= Gillebert de Berneville =

13th century French poet

Gillebert (Guillebert) de Berneville (fl. c. 1250–70) was a French trouvère. According to Theodore Karp, in its time, "his poetry was much appreciated", but it is "[n]either original nor profound," rather he was and is admired more for "facility, grace and mastery of form". Fresco lists 35 songs by Gillebert, of which five are unica (found in a single manuscript) and some are copied in up to seven sources.

Gillebert worked within the circle of poets at Arras, which is close to his home town of Berneville, and had contact with the most prominent men of the region. He composed jeux-partis with Henry III, Duke of Brabant, and Thomas Herier. He also entered into competitions under the judgement of Charles of Anjou, Raoul de Soissons, the Châtelain de Beaumetz, Hue d'Arras and perhaps Beatrice, sister of Henry III and widow of William II, Count of Flanders. Gillebert dedicated chansons to Charles of Anjou, Huitace de Fontaines, Béatrice d'Audenarde and Colart le Boutellier. His chanson "Je n'ëusse ja chanté" was "crowned" (couronnée) by the Puy d'Arras, and ten later poems are modeled on works ascribed to him. Roussiaus le Taillier sought to flatter him in his Arras est escole de tous biens entendre.

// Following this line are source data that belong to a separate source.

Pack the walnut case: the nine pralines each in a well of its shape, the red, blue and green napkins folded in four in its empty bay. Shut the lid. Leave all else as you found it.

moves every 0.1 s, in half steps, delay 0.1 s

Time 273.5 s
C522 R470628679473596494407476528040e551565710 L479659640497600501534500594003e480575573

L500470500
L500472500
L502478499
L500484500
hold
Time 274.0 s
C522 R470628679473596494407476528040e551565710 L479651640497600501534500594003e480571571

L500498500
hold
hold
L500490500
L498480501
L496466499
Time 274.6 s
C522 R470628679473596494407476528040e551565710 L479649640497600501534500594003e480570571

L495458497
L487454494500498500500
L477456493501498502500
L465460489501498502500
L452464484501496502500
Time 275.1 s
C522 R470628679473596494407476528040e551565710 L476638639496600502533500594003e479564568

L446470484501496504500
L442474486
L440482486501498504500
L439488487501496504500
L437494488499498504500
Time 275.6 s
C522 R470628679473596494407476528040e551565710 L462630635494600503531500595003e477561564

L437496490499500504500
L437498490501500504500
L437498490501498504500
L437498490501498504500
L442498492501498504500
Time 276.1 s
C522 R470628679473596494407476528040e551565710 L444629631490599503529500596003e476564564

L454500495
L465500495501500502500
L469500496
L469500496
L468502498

Fresco dates the poems to the third quarter of the thirteenth century. Gillebert appears in the necrology of the jongleurs and bourgeois of Arras as being celebrated in a mass at Pentecost 1270, so he must have died between this commemorative mass and the previous one (i.e. some time between 2 Feb and 1 June 1270). A performance of the jeu parti between Gillebert and Henry III of Brabant can be found here.

==Sources==
- Theodore Karp. "Gillebert de Berneville" Grove Music Online. Oxford Music Online. Oxford University Press, accessed 5 April 2013.

==Editions==
- Karen Fresco, ed. (1988) Gillebert de Berneville: Les Poésies. Geneva: Droz.